Я понимал его как никто. Кадакеш - один из самых красивых городков на побережье Коста-Брава и лучше других сохранившийся. Отчасти это объясняется тем, что подъездная дорога к нему идет по узкому карнизу, петляющему над бездонной пропастью, и надо иметь очень крепкие нервы, чтобы ехать по ней быстрее пятидесяти километров в час. Дома всегда здесь были белыми и низкими, в традиционном стиле средиземноморских рыбачьих поселков. Новые дома строили известные архитекторы, блюдя здешнюю гармонию. Летом, когда наваливалась жара из африканских пустынь, находящихся, казалось, непосредственно на противоположной стороне улицы, в Кадакеше начиналось вавилонское столпотворение: туристы со всей Европы три месяца подряд оспаривали свое место в этом раю у местных жителей и тех не местных, которым повезло по сходной цене купить здесь дом, когда это еще было возможно. Однако и весной, и осенью, в пору, когда Кадакеш особенно хорош, никто не перестает со страхом думать о трамонтане, безжалостном и упорном ветре с материка, который, по мнению местных жителей и некоторых наученных горьким опытом писателей, несет семена безумия.

Лет пятнадцать назад я с семьей ездил в Кадакеш постоянно, пока наши жизни не пересекла трамонтана. Я почувствовал ее до того, как она пришла: однажды в воскресенье, во время сиесты, у меня возникло необъяснимое ощущение: что-то должно произойти. Настроение сразу упало, стало тоскливо, и мне показалось, что мои сыновья - старшему не было тогда еще и десяти лет - следят за мною, слоняющимся по дому, враждебно. Привратник, пришедший вскоре с инструментом и корабельным канатом, чтобы укрепить двери и окна, ничуть не удивился моему подавленному состоянию.

- Это трамонтана, - сказал он мне. - Часу не пройдет, как она будет здесь.

Это был человек, давно связанный с морем, очень старый; от прежней профессии у него осталась непромокаемая куртка, шапка и курительная трубка, да еще кожа, продубленная солями всех морей.

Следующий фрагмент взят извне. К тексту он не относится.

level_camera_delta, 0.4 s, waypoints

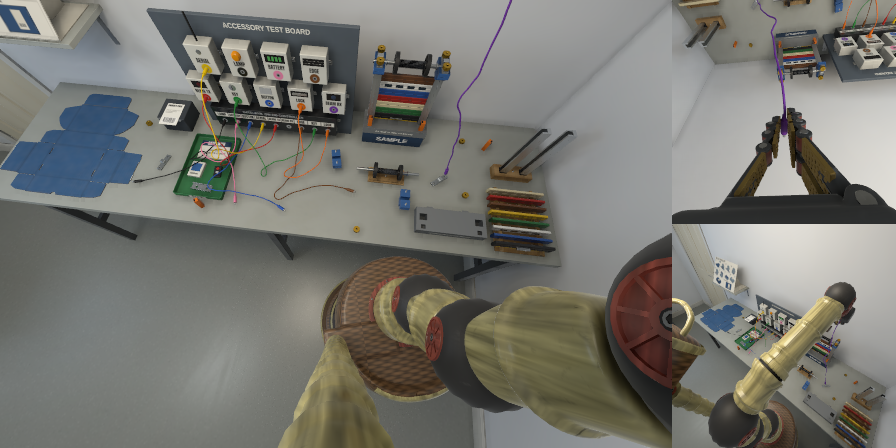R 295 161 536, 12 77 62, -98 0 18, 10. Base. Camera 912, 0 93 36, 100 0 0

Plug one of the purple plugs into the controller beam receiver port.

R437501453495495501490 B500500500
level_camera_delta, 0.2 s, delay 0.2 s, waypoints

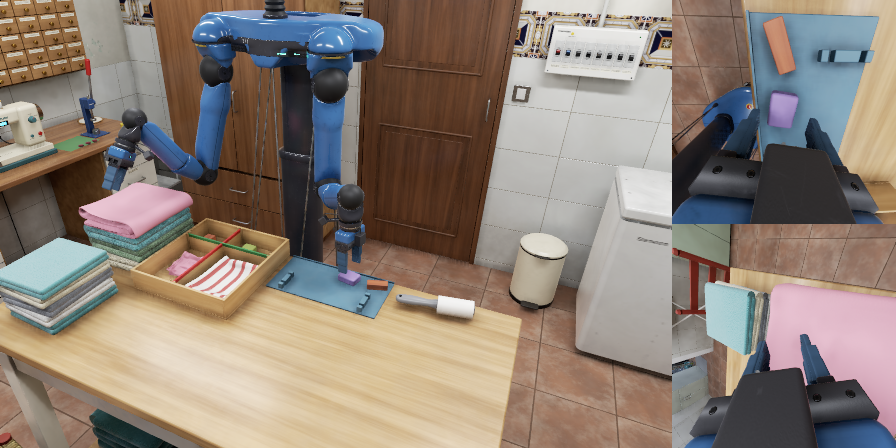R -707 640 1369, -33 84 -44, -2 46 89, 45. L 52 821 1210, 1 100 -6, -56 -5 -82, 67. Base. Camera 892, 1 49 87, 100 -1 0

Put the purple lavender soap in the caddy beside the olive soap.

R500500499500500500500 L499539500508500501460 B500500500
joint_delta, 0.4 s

В свободное время он играл в петанку на площади с ветеранами разных проигранных воин и пил аперитив с туристами в кабачках на пляже, поскольку обладал замечательной способностью объясняться на любом языке при помощи своего моряцкого каталонского. Он любил похвастаться, что ему знакомы порты всей планеты, однако не знал ни одного города на материке. "Даже этого французского Парижа, какой он там ни есть", - говорил он, поскольку не доверял ни одному транспортному средству, которое передвигалось не по морю.

В последние годы он как-то разом постарел и на улицу уже не выходил. Большую часть времени проводил у себя в привратницкой каморке, одинокий как перст, каким и был всегда. Стряпал себе в жестянке на спиртовке, но и этого ему хватало, чтобы баловать нас всех изысками готской кухни. С рассвета он начинал заниматься жильцами, квартира за квартирой, это был один из самых услужливых людей, которых я встречал, непринужденно щедрый и по-каталонски сурово-нежный. Говорил мало, но когда говорил, то ясно и точно, а покончив с делами, мог часами заполнять карточки футбольной лотереи, но очень редко отправлял их.

В тот день, укрепляя окна и двери перед надвигавшимся бедствием, он говорил о трамонтане, словно о ненавистной женщине, без которой его жизнь была бы лишена смысла. Меня удивило, что он, человек моря, отдавал такую дань ветру, дующему с земли.

- Дело в том, что он самый древний, - сказал он.

Создавалось впечатление, что год у него делился не на месяцы и дни, а на приходы трамонтаны. "В прошлом году, дня через три после второй трамонтаны, у меня были страшные колики", - сказал он мне как-то. Может, этим объяснялась его вера в то, что после каждой трамонтаны человек стареет на несколько лет. Он был на ней так зациклен, что и нас заразил желанием узнать ее и ждать ее прихода как некой смертельно опасной, но желанной гостьи.